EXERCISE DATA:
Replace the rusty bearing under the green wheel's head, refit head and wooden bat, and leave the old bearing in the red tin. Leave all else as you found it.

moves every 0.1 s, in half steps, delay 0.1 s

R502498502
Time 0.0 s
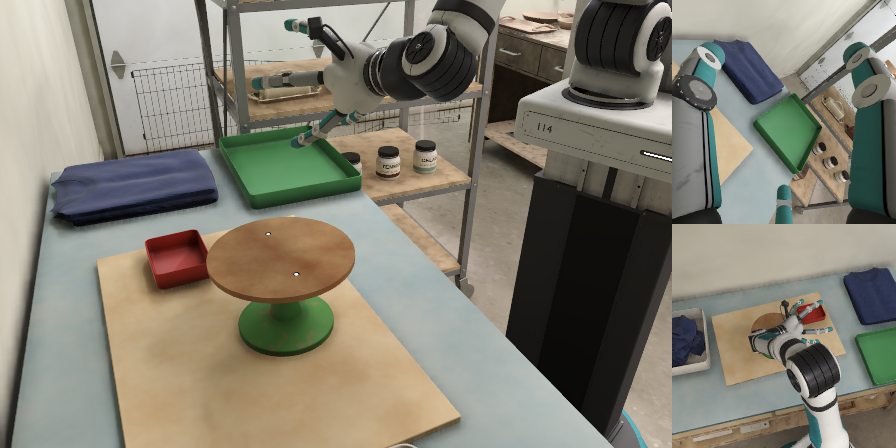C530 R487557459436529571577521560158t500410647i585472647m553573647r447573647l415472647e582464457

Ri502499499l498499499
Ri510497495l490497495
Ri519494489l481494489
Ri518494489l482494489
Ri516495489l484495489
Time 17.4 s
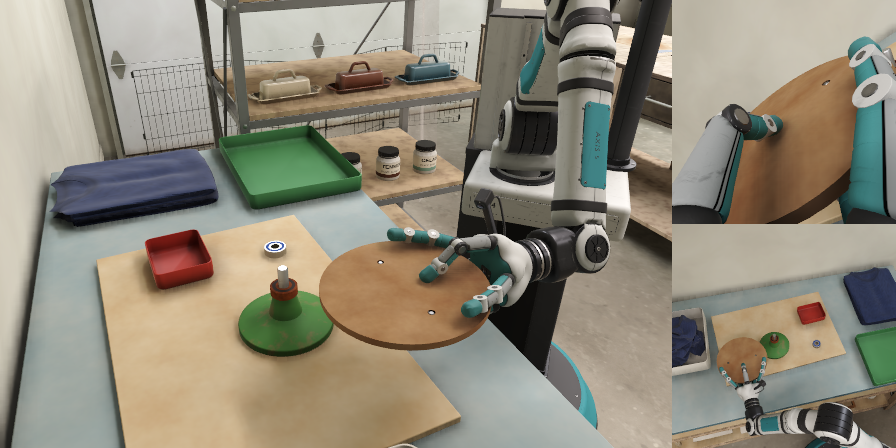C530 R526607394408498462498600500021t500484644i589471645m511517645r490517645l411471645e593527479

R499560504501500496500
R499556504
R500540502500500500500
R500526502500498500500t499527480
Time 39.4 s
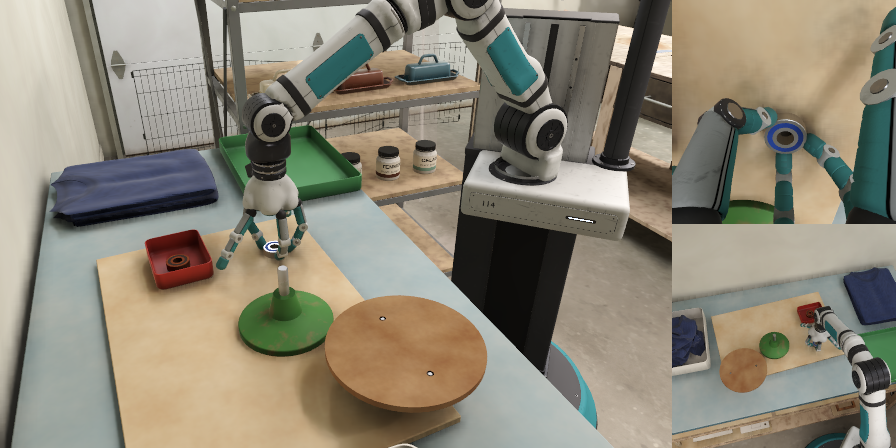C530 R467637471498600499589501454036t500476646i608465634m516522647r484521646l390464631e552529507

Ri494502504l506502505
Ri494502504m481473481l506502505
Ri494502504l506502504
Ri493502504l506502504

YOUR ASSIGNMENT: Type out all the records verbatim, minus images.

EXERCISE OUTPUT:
Replace the rusty bearing under the green wheel's head, refit head and wooden bat, and leave the old bearing in the red tin. Leave all else as you found it.

moves every 0.1 s, in half steps, delay 0.1 s

R502498502
Time 0.0 s
C530 R487557459436529571577521560158t500410647i585472647m553573647r447573647l415472647e582464457

Ri502499499l498499499
Ri510497495l490497495
Ri519494489l481494489
Ri518494489l482494489
Ri516495489l484495489
Time 17.4 s
C530 R526607394408498462498600500021t500484644i589471645m511517645r490517645l411471645e593527479

R499560504501500496500
R499556504
R500540502500500500500
R500526502500498500500t499527480
Time 39.4 s
C530 R467637471498600499589501454036t500476646i608465634m516522647r484521646l390464631e552529507

Ri494502504l506502505
Ri494502504m481473481l506502505
Ri494502504l506502504
Ri493502504l506502504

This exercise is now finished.